Does anyone recognize this?

Hello

I implemented bump mapping in the quake engine but I have a problem on “some” (most of them are fine) polygons the light seems to dark.
You can see a shot of it here: http://studwww.rug.ac.be/~cholleme/tenebrae/bugshot.jpg
(Compare the floor to the wall and you will see what I mean)
I wondered if anyone recognized this specific error. (everyone seems to be doing bump maps here )

Some info on the techique:
-Normalization cube map with nomal map. (My tangent space is ok since it is used for texture coordinate genereation, anyway |N.(S x T)| = 1 and I have checked it multiple times)
-Distance attent. is ok (I havend changed it since I’m using bump maps)

Oh and if you’re interested in the code that is done per vertex it is. (The if is due to the way Quake stores it’s normals)
//calculate local light vector and put it into tangent space
VectorSubtract(lightOr,cl.worldmodel>vertexes[ind].position,lightDir);
tsLightDir[0] = DotProduct(lightDir,surf->texinfo->vecs[0]);
tsLightDir[1] = DotProduct(lightDir,surf->texinfo->vecs[1]);
if (surf->flags & SURF_PLANEBACK) {
tsLightDir[2] = -DotProduct(lightDir,surf->plane->normal);
} else {
tsghtDir[2] = DotProduct(lightDir,surf->plane->normal);
}

Actually i’m against pasting code because it is so boring to read all those posts with tons of code pasted into.

It may not be a bug - this is what will happen if the light is very close to a surface and the scale factor is high ( that is the heightmap from which the normal map is derived is scaled by a large value ). Try a smaller value ( you’ll get less bumpy surfaces ) or move the light further away from the wall.

[This message has been edited by PH (edited 06-03-2002).]

Thanks a lot moving the light further away fixes it! (I spent hours debugging that)
Any idea how I can fix it (using some trick beside lowering the scale, it was 3 in this case)
Oh and why is it caused?

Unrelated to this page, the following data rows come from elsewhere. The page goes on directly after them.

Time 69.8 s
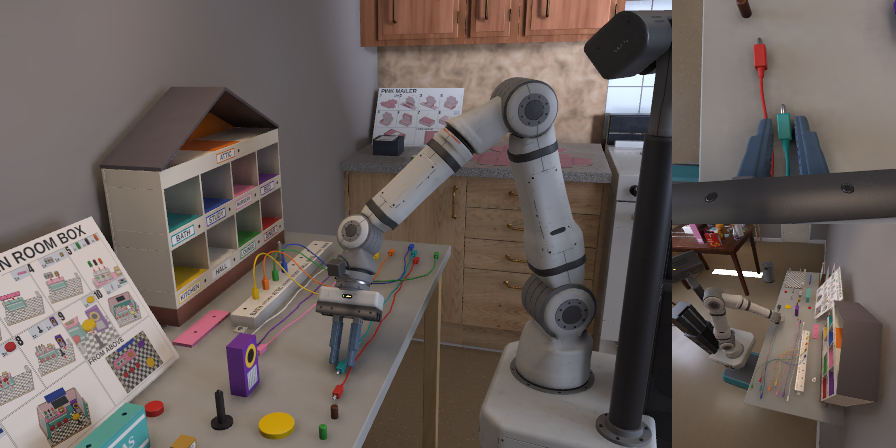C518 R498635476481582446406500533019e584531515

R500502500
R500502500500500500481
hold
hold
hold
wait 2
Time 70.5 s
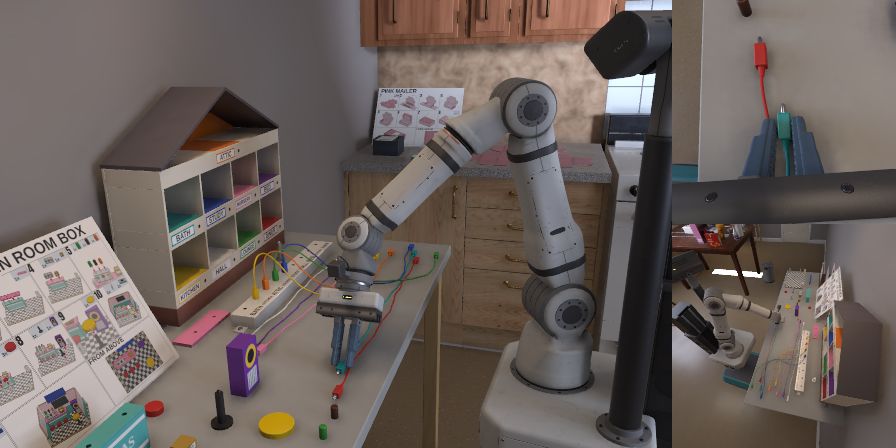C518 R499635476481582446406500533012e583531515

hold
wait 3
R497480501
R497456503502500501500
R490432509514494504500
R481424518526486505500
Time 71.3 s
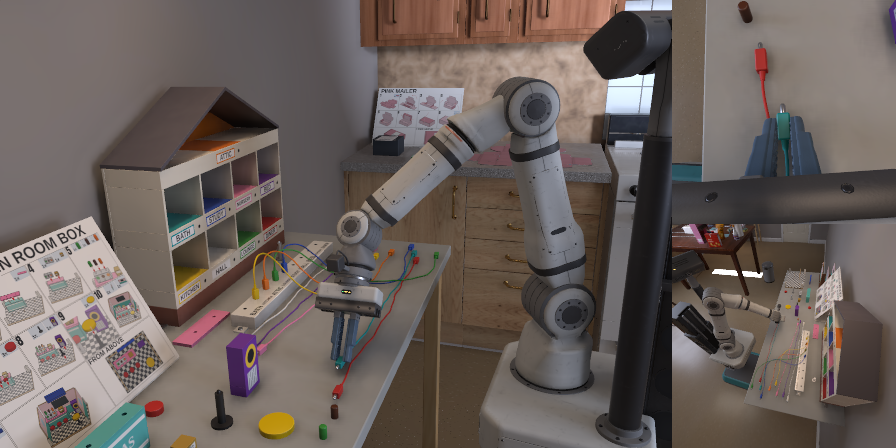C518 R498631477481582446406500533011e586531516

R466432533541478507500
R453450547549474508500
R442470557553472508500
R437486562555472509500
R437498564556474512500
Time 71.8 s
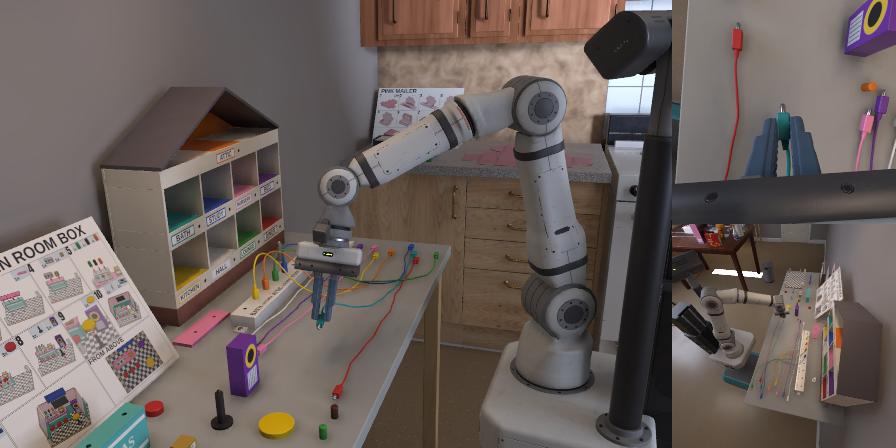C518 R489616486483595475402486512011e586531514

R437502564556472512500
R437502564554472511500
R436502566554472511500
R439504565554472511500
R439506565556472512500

It was not that close to have a zero length vector or anything (or I must be accumulating errors or something)

Charles

Lowering the scale won’t actually make the surface brighter, it will lower the intensity of the brick edges ( since they won’t stick out of the wall so much ).

Moving the light is the only thing that will make the surface brighter.
As the light gets closer to a surface, the dot product between the surface normal and the light vector ( to some point P on the surface ) will approach zero if the point P is far from the light.

[This message has been edited by PH (edited 06-03-2002).]

Yes,

it’s not a bug to be fixed. You have correct behaviour.

The closer the light to the surface the more rapidly L.N falls away. The distance between the surface and the light determines everything about the scale of L.N distribution.

To be correct you need to add range attenuation (which simulated luminaire size)but that will only make the light dimmer in the distance.

The underlying problem is that point lights don’t exist in nature so your example doesn’t seem correct to you. If you had a very bright LED next to a wall in a very dark room, it would look very similar to your example, but range attenuation would dim the floor.

[This message has been edited by dorbie (edited 06-04-2002).]

Its amazing how many times this problem comes up when doing lighting. I mean the situation where people think there is something wrong with their code but in reality it is working perfectly. What they see simply isn’t what they expected to get. Its happened to me many times before. Its also happened to everyone I know that has ever done any graphics programming. Welcome to the club.

Devulon

Charles,

One thing you could do ( it will make everything just a bit better looking ), is to add some ambient lighting. Not a lot, just a little like 0.1 . It will actually make things look more realistic. Ambient lighting is very important but usually ignored by many. It is meant to compensate for all the complex light interactions that are difficult ( or impossible ) to model.

possibly implementing some distance attentuation could help… to get rid of the look as the more far away the brighter the light… but else its correct behaviour…

A small note regarding my previous post: the ambient term is per-light ( also attenuated ). It’s not a global ambient term ( as in “clear-color-buffer to ambient” ).

I already have some sort of per light ambient (but I’s was disabled in the image) since I’m using the original light maps as ambient, it actually gives very good, soft ambient in most cases. (Heh discuss this in the unified doom3 thread )
Yes on the wrong looking thing, inspected the real walls here today and in extreme cases it seems to be reasonably correct (my bathroom wall was verry close)

Charles

Given how that looks, all I want to know is where do I download it?